As a freelance technician/ Designer I rely on clients for my income. Now this is important during the busy part of the year in Adelaide. We have a multitude of shows. So everybody is looking for crew, designers etc., to work their shows. But it seems that some folks have decided that maybe they can replace these folk with students, volunteers. This includes some well know producers/companies. I understand trying to keep the costs of a production to the minimum. This makes it difficult for those that charge money to make a living. Bills need to be paid and food bought. The quality of service is often related to the price charged. You get what you paid for.

What can be also rather annoying is as a freelance paid professional you are asked for a quote to design/operate their and they client then states that they are looking for a student/volunteer and do I know one. This happened a couple of years ago. Was not happy about this. IT still seems to happen still, not just where I work but at other venues. The other classic you might get asked to operate for nothing as they forgot to include it their budget, they did not realise that is was not included in venue hire etc. They obviously did not read the terms and conditions or have a vague understanding of what is involved in putting a show together. To forget to budget really is rather a sad state of affairs and you wonder what other skills are they missing. It often starts with the statement “we only need the lights come up at the beginning and go down at the end, you sure you cannot pop in to help for an hour……………….each night for 2 weeks” Or they expect a staff member who is onsite to do the job -an usher, bar person, venue manager.

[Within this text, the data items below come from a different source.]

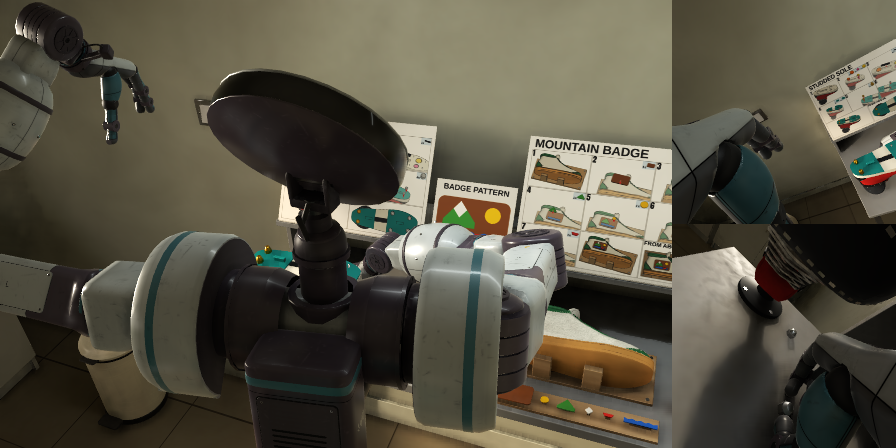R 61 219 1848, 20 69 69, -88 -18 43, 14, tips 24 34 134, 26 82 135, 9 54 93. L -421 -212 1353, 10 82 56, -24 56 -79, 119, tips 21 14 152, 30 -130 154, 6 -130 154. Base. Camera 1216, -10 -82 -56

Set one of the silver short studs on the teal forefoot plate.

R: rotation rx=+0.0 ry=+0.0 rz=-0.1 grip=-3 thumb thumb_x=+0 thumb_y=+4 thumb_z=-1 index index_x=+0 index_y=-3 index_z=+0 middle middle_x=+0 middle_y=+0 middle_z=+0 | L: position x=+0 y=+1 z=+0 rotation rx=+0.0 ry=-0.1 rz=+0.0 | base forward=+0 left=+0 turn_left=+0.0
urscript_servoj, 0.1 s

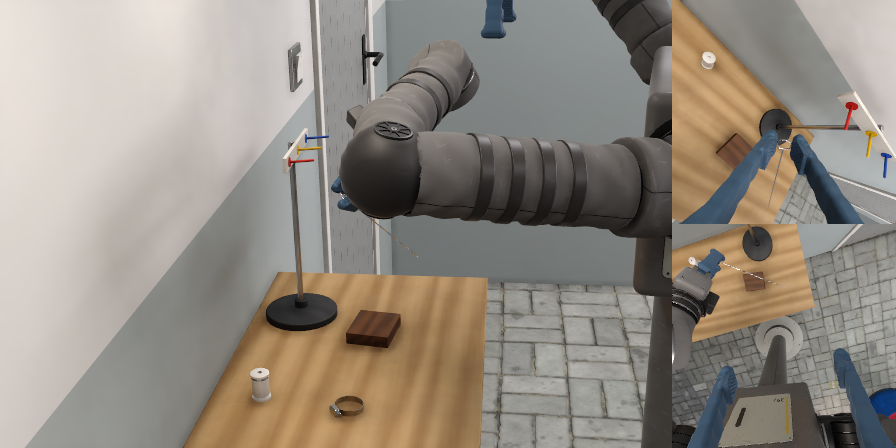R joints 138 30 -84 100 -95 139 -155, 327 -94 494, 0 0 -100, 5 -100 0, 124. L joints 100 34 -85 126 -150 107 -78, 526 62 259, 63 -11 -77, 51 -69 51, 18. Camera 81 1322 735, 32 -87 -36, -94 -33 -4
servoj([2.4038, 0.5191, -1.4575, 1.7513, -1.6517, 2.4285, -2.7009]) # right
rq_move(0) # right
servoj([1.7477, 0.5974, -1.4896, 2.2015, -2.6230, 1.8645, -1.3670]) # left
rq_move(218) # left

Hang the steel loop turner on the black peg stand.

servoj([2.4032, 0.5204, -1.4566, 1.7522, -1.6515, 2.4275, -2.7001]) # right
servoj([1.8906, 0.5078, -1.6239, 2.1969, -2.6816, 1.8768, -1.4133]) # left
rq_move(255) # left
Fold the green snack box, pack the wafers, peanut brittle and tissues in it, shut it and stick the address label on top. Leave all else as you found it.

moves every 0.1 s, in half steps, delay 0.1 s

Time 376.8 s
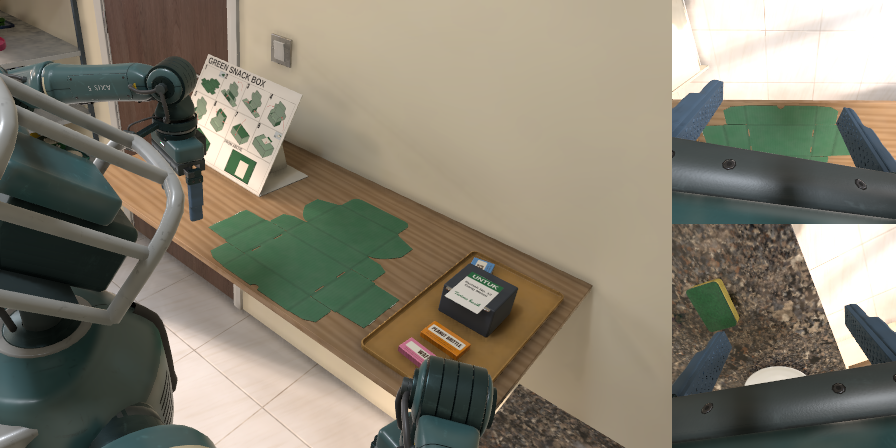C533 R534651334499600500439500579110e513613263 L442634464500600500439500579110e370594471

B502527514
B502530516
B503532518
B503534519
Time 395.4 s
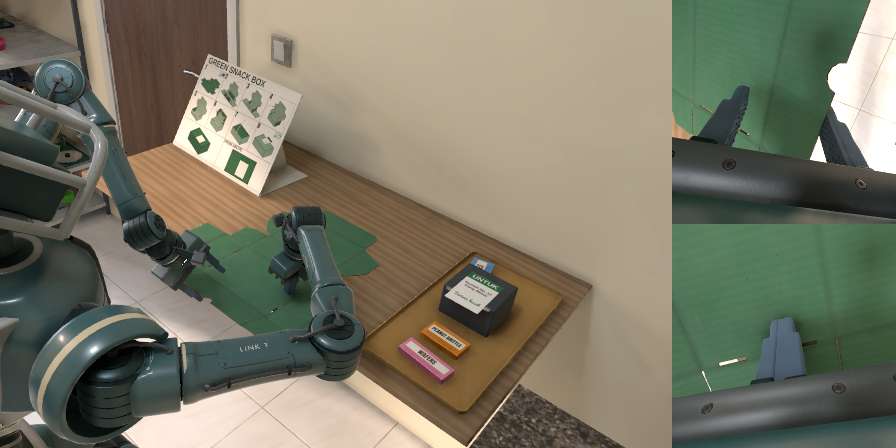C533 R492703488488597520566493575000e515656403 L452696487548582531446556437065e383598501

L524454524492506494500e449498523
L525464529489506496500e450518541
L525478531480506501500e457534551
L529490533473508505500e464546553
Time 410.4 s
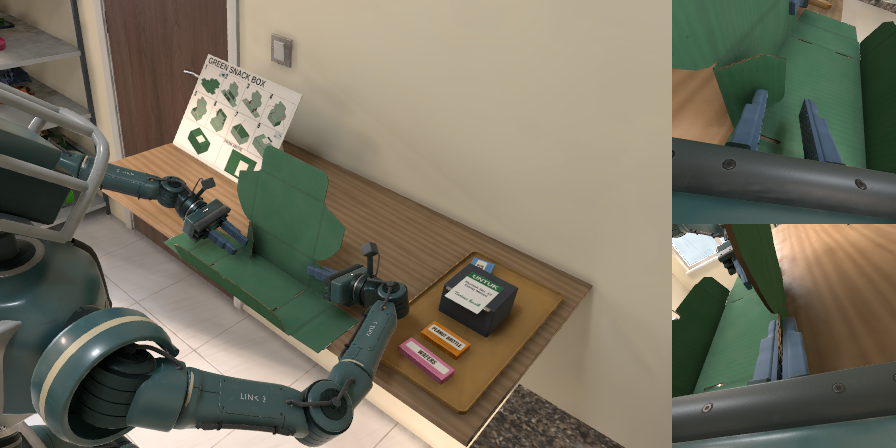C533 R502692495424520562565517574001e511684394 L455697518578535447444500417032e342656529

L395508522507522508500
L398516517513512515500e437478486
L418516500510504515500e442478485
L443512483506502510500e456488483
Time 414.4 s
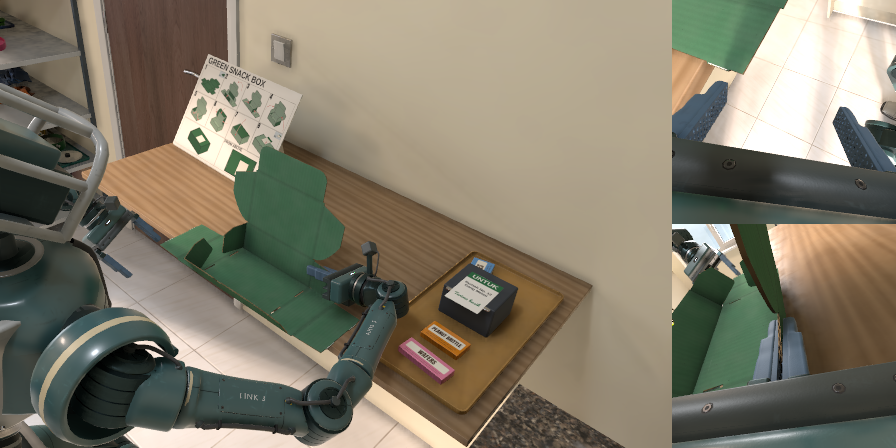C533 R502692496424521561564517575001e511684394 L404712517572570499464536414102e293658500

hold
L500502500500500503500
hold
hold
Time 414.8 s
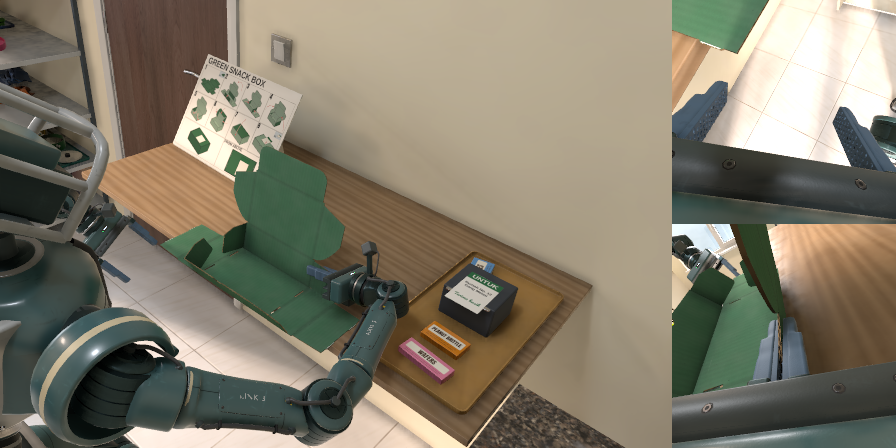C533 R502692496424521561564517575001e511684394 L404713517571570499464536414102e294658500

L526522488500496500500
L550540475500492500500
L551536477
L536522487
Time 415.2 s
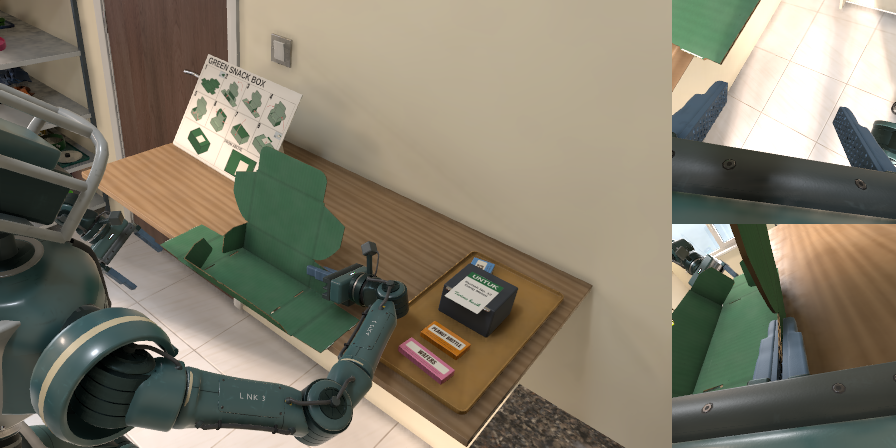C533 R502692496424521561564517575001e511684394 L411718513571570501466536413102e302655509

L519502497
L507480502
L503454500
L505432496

Some companies need to understand that to get the level of expertise you need you have to pay a reasonable fee. The professional will have the knowledge and expertise to solve problems on the spot – will the student/Volunteer necessarily have that knowledge, will they have the commitment if the are not seeing any money at the end.

Some say it will look good on your resume, you will gain new skills (which you wont if you are not being training at the same time), this does not put food on the table or pay the bills. If you are presenting a professional piece of theatre, with professional talent you need to pay for professional technicians etc to make the dream come alive for the audience.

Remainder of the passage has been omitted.